China has been Iran’s largest trading partner for the past decade and buys 90% of Iran’s oil exports. But the extent to which this can translate into influence will be a test of Beijing’s political capital.

“The reality is that China’s influence is limited to really influence Iran’s behavior,” said William Figueroa, an assistant professor at the University of Groningen in the Netherlands.

“Chinese investment in Iran is relatively low, and the politics and logistics of completely shutting down oil trade would be complex. This does not mean that China cannot cancel any deals to punish Iran or curb oil imports. may not reduce, but “this means it is not possible unless Chinese ships are explicitly attacked or the escalation continues.”

The escalating conflict in the Middle East has also raised questions over Xi’s Global Security Initiative (GSI), which Beijing has promoted as “Chinese solutions and wisdom to solve security challenges”.

The initiative, launched by Xi in 2022, advocates a set of broad Chinese foreign policy principles, including “resolving conflicts through development and eliminating breeding grounds for insecurity”.

“GSI is very policy-oriented, the idea is that economic solutions to insecurity will transform these problems,” Fulton said.

The concept was well accepted among regional governments that wanted economic growth and more foreign direct investment.

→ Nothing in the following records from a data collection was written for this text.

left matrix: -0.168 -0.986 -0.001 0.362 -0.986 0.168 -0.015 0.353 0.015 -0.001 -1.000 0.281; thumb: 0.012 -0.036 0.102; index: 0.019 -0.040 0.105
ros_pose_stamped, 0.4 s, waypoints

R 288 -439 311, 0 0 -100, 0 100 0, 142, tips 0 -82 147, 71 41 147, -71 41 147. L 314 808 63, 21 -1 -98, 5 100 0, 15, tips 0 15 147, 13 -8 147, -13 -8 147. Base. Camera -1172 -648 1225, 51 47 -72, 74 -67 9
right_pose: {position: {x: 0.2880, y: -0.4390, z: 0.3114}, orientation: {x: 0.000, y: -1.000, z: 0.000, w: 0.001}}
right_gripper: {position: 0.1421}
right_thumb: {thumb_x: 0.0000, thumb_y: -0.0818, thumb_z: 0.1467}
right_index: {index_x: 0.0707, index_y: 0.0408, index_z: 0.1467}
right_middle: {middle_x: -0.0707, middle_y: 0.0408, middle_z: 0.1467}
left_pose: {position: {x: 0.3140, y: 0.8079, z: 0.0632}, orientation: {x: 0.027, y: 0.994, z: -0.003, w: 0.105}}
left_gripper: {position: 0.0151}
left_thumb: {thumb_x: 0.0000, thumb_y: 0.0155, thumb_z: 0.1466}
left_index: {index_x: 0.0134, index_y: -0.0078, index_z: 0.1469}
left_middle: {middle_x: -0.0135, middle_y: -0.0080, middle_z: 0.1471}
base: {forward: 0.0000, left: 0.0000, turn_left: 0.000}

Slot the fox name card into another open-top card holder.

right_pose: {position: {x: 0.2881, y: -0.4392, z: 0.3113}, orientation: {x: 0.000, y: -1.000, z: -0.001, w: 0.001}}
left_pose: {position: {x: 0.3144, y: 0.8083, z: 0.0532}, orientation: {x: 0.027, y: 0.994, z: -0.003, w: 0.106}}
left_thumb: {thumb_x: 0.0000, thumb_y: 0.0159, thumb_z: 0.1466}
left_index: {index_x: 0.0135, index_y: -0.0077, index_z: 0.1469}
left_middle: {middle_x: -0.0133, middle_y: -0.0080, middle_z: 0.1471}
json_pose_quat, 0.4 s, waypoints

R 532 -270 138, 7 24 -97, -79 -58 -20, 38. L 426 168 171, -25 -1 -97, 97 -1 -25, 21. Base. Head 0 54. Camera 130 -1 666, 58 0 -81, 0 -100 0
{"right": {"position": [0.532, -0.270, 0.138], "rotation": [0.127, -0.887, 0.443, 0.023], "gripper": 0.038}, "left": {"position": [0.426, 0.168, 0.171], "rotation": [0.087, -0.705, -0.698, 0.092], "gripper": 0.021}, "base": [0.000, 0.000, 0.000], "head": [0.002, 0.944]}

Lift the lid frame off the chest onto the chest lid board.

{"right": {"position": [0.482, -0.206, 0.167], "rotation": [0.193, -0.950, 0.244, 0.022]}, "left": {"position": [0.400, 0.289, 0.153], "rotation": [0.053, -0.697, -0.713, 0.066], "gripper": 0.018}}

And for some time things seemed to be moving in that direction.

In August, China’s top diplomat Wang declared that a “wave of reconciliation” was sweeping the Middle East with China’s help. But the story broke just a month later, when Hamas launched its attack on Israel, plunging the region into a new conflict.

Fulton said, “You can see what has happened since then, when there are real physical threats to security such as terrorism and attacks on global shipping, regulatory issues no longer matter. They require real, tough security solutions.” Is.”

— CNN’s Simone McCarthy contributed reporting.